Dear Miss Emily:

I dated this girl for about two months.  At that time, she really wanted to be with me and just be herself, but because I am in a different place in my life, I wanted her to go to school,  get a serious job – something.  In this process, I made her not like herself, so she left me. The last thing she said to me in tears was, "I knew I loved you from the moment I met you, and I will always love you."  Then she walked inside and shut the door. This freaked me out because this girl lost her father and a boyfriend in about 2 months when she was 18, and since has dated for weeks at a time and avoided relationships.  It's been about two months since she said that to me. Since that day, I have realized that I am an idiot and I let my head get in the way of what my heart wanted.  I freaked when she left and didn't give her much space. Then I felt hopeless, so I left her alone. The other night I had to see her and it was intense.  She came up, hugged me, and we chatted for 15 seconds and that was about it.  Seeing her cemented the realization that I want nothing more than to be with her. She was noticeably upset and, then, told one of our mutual friends about how hurt she was that things were still weird after all this time. All she has really said is she can't handle this right now.  I have no idea what that means.
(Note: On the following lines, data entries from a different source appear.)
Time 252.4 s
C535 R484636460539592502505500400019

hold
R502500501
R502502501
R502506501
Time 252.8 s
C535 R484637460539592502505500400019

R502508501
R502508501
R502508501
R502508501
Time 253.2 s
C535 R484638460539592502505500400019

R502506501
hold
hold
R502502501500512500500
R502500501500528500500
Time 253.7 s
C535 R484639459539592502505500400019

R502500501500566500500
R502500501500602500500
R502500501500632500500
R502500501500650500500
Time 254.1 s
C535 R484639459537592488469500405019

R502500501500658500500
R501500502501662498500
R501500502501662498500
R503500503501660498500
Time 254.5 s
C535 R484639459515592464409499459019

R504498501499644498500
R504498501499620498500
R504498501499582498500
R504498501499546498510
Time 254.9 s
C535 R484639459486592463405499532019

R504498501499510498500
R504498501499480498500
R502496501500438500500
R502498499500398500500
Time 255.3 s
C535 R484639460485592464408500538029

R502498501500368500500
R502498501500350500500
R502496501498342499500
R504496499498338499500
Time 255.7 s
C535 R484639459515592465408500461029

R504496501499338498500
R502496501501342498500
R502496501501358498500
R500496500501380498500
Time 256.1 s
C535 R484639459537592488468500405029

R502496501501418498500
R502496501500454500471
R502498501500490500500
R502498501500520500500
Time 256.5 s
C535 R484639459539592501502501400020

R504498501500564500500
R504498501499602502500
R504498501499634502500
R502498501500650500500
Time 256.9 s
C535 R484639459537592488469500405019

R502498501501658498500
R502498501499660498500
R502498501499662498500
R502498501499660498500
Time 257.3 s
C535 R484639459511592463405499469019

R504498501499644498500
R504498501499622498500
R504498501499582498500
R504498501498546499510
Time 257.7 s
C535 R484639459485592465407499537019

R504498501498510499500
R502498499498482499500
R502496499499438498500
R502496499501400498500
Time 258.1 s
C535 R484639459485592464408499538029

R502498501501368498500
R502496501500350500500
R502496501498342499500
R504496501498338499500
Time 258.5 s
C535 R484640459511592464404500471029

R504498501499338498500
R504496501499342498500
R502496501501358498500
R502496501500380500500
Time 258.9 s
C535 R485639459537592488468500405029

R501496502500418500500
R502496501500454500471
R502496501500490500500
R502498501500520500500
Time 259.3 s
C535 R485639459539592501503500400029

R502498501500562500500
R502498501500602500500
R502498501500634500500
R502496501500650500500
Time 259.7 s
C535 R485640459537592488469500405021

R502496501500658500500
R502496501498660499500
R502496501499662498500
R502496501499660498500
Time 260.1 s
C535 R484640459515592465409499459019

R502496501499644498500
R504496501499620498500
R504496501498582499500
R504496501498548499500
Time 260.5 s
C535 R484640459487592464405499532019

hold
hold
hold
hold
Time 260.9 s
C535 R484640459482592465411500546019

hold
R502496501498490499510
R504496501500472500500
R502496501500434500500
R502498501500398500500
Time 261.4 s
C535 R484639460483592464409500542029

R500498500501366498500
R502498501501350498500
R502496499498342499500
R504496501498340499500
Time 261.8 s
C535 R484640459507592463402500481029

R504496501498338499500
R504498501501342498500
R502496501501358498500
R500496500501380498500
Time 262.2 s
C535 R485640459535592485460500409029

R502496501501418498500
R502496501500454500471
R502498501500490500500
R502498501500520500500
She knows exactly how I feel, and she knows I want her exactly how she is but either doesn't care or isn't emotionally mature enough to talk to me about it. You know, if she doesn't want me, I don't know why she can't tell me that so I can move on. What is going on here?  Am I wrong for holding on and hoping the hurt will subside and things will change?  How do I show her how I feel and how serious I am about changing the bad parts of our relationship when she won't talk to me right now? Moving on really seems impossible until she tells me for sure what she wants. Please help
Beyond Frustration

------------------Miss Emily's advice-------------

Dear Beyond:

Are you sure she ended up not liking herself at the end of the two months you had together? Or was she smart enough to realize that, yet again, she had met  another man who wanted to control her life, and it was wise to end it.  Either way, some serious emotional hurt marred your chances of a successful relationship. After only a few weeks together, you wanted her to get a serious job, maybe go to school.  This doesn't sound like a fresh, loving relationship, but more like boot camp with a guidance counselor.  It's time to get straight with yourself and figure out why it is that you want her back.  Is it guilt, and you have a dying need to right this wrong?  Was your ego bruised in that she was able to make a clean break without weakening and running back to you?  She may have great qualities, but you weren't together too long before you had suggestions on how she should proceed with her life.  Maybe she even sets herself up for it, but that's not the point.  I firmly believe that one of the biggest mistakes we make in relationships (and a cruel reality when it is discovered) is thinking that we can change a person to fit our ideal.  It then becomes, "Sure I love you for you, I just thought you'd be more..."   This is one reason why 50% of marriages end in divorce.  If she does know how you feel, then leave her alone and let her make the next move if there is one.  And if somewhere down the line you get a second chance, be careful.  I doubt she'll tell you she's decided to take the LSAT and apply for law school but, who knows, stranger things have happened.  Maybe you don't realize this, but your head and heart should be in complete agreement in matters of love. One without the other is a recipe for disappointment.  Soldier on!